The actual business logic — charge, reserve, ship, email — is buried under an avalanche of infrastructure code. Retries wrap compensation wraps persistence wraps timeout handling. Nobody can read this. Nobody can modify it safely. And it's still probably wrong.
Interview Tip
When you spot a multi-step distributed process in an interview, call it out explicitly: "This workflow spans multiple services, so we need to handle partial failures. Should I walk through the failure modes?" This signals maturity. Junior candidates describe the happy path. Senior candidates immediately think about what breaks.
Why This Gets Exponentially Worse
Every step you add doesn't just add one failure mode — it multiplies them. With N steps, you have:
- N possible crash points (server dies between any two steps)
- N timeout scenarios (any step can hang)
- N compensation actions (each completed step may need undoing)
- N x (N-1) / 2 partial completion states (combinations of done/not-done)
A 10-step workflow has over 1,000 possible failure states.
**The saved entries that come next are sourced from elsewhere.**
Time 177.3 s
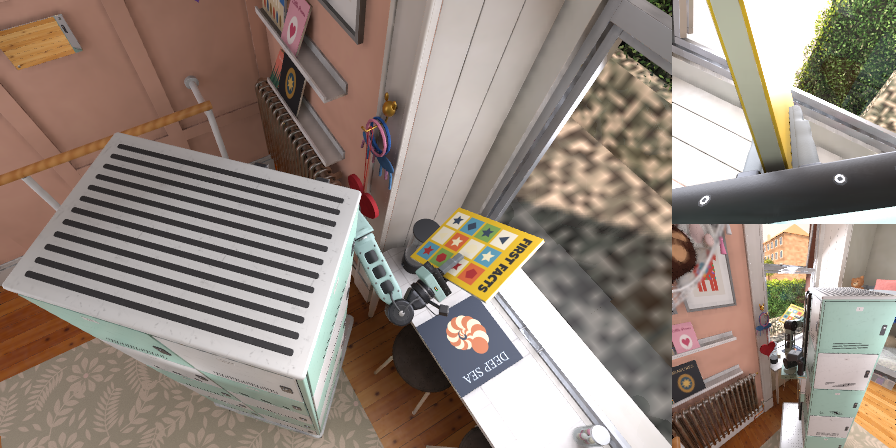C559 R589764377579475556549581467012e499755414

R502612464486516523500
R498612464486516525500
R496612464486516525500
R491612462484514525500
Good luck handling those with if-else chains.
The Fundamental Tension
Here's the core insight that frames the rest of this chapter:
┌─────────────────────────────────────────────────────┐
│ │
│ Business logic says: │
│ "Charge → Reserve → Ship → Confirm → Email" │
│ │
│ Infrastructure reality says: │
│ "Any step can fail, timeout, duplicate, or take │
│ hours. Crashes erase in-memory state. Networks │
│ are unreliable. You must handle every │
│ combination of partial completion." │
│ │
│ The challenge: │
│ Keep these two concerns SEPARATED so your │
│ business logic stays readable and your │
│ infrastructure handling stays robust. │
│ │
└─────────────────────────────────────────────────────┘
This is what the next three lessons solve, each with a different level of sophistication:
| Lesson | Approach | Core Idea |
|---|---|---|
| Lesson 2 | Evolution of solutions | From naive orchestration to event-driven to durable execution |
| Lesson 3 | Workflow orchestration | Temporal, Step Functions, Conductor — frameworks that separate business logic from infrastructure |
| Lesson 4 | Idempotency and compensation | The patterns that make individual steps safe to retry and undo |
The goal is the same in every case: write your business logic as if failures don't exist, and let the infrastructure layer handle the mess.
Quick Recap
| Concept | Key Takeaway |
|---|---|
| Six lines of fail | Simple sequential code hides catastrophic distributed failure modes |
| Payment + inventory mismatch | Partial completion leaves the system in an inconsistent state |
| Server crash | In-memory workflow state is lost forever on crash |
| Human-in-the-loop | Some steps take hours/days, not milliseconds |
| Tangled concerns | Business logic drowns in retry/compensation/persistence code |
| Exponential blowup | N steps create 2^N possible failure states |
Interview Tip
The phrase "partial failure" is your best friend in system design interviews. Distributed systems don't fail cleanly — they fail partially. One service succeeds while another times out. Saying "we need to handle partial failures across these services" immediately tells the interviewer you understand the fundamental challenge of distributed workflows.